Reported Use of Non Opioid Pain Medication
Patient reported use and dose of NSAIDs and acetaminophen
Time frame: Days 1, day 14, 3 Months
Functional Ability/Return to Usual Activities
The RAND health- 20 questionnaire will be used to measure functional ability. We report the domain of "Role Function". Scores for this domain are reported on a scale of 0% to 100%, with 0% representing the worst possible score in that domain and 100% the best possible score.
Time frame: At Baseline and 3 Months (referred to as "3 M" below)
Functional Ability/Return to Usual Activities
The American Pain Outcome questionnaire will be used to measure functional ability. We report the change in the score for "In the last 24 hours how much has pain interfered/prevented you from... Doing activities such as walking, sitting, or standing" between Baseline and 3 months. (scale: 0 = 0% of the time, 10 = 100% of the time)
Time frame: Baseline, Days 1 and 7, Day 14, 3 Months (referred to as "3 M" below)
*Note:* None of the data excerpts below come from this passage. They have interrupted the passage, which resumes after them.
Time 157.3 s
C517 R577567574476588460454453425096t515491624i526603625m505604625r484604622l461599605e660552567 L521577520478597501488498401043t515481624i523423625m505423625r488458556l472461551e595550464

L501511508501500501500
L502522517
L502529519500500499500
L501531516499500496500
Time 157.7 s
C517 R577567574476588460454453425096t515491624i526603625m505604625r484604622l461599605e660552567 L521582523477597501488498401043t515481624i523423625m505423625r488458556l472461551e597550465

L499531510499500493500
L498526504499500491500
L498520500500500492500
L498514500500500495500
Patient Reported Shared Decision Making
The CollaboRATE93 scale- a brief, patient reported measure of shared decision making after a clinical encounter will be used. The scale will be adapted to reflect the context of an acute pain clinical encounter in the emergency department. There are three questions scored 0-9 with higher values meaning more collaboration. The average score of the three questions was calculated.
Time frame: Day 1
Satisfaction With Pain Treatment
Participants are asked "How satisfied were you with the results of your pain treatment while in the hospital?" with 0 = extremely dissatisfied and 10 = extremely satisfied.
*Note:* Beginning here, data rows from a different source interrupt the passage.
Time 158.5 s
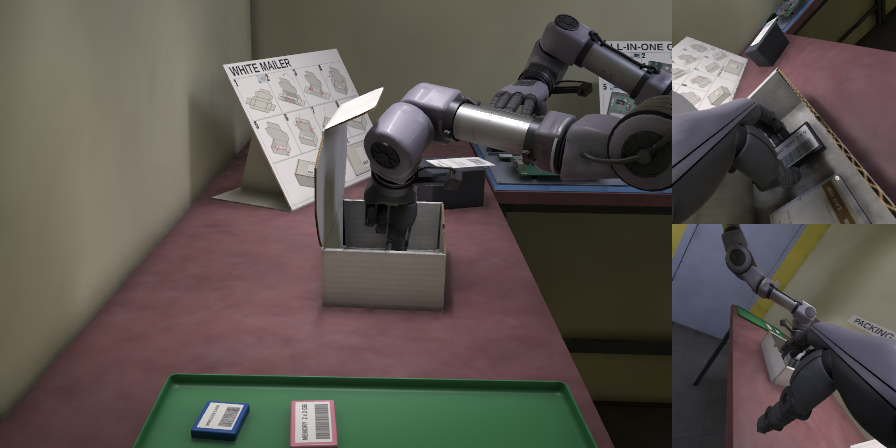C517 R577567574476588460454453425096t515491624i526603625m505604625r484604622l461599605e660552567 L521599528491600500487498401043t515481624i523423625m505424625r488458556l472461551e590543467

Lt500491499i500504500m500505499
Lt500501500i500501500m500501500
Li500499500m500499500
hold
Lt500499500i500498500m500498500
Time frame: Days 1 and 7, Day 14, 3 Months
Trust in Provider
The Trust in Physician scale, will be used to measure the patient's their trust in their provider. Allows Patient to report their perception of their provider. Patients are more likely to be adherent to medical care when they trust their physicians. We report the "Trust in lead clinician" item. Score 0-100, where higher indicates more trust.
Time frame: Day 7
Patient Preference for Treatment Plan
Patients will be provided options for pain treatment for discharge treatment plan. We are reporting out on patients who indicated they preferred any type of opioid.
Time frame: At Baseline
Treatment Plan Agreement Between Patient Preference and Provider Decision
Patient preference will be linked to electronic medical record data. Discordance between risk informed patient preferences and provider selection may indicate failure to achieve an optimized patient centered outcome. We report overall alignment.
Time frame: At Baseline
Self-Report Additional Provider Visits
Self-Report additional provider visits to measure follow-up visits for pain
Time frame: Day 14 and 3 Month
Current Opioid Misuse Measure (COMM)
The Current Opioid Misuse measure (COMM) will be used to measure misuse of opioids.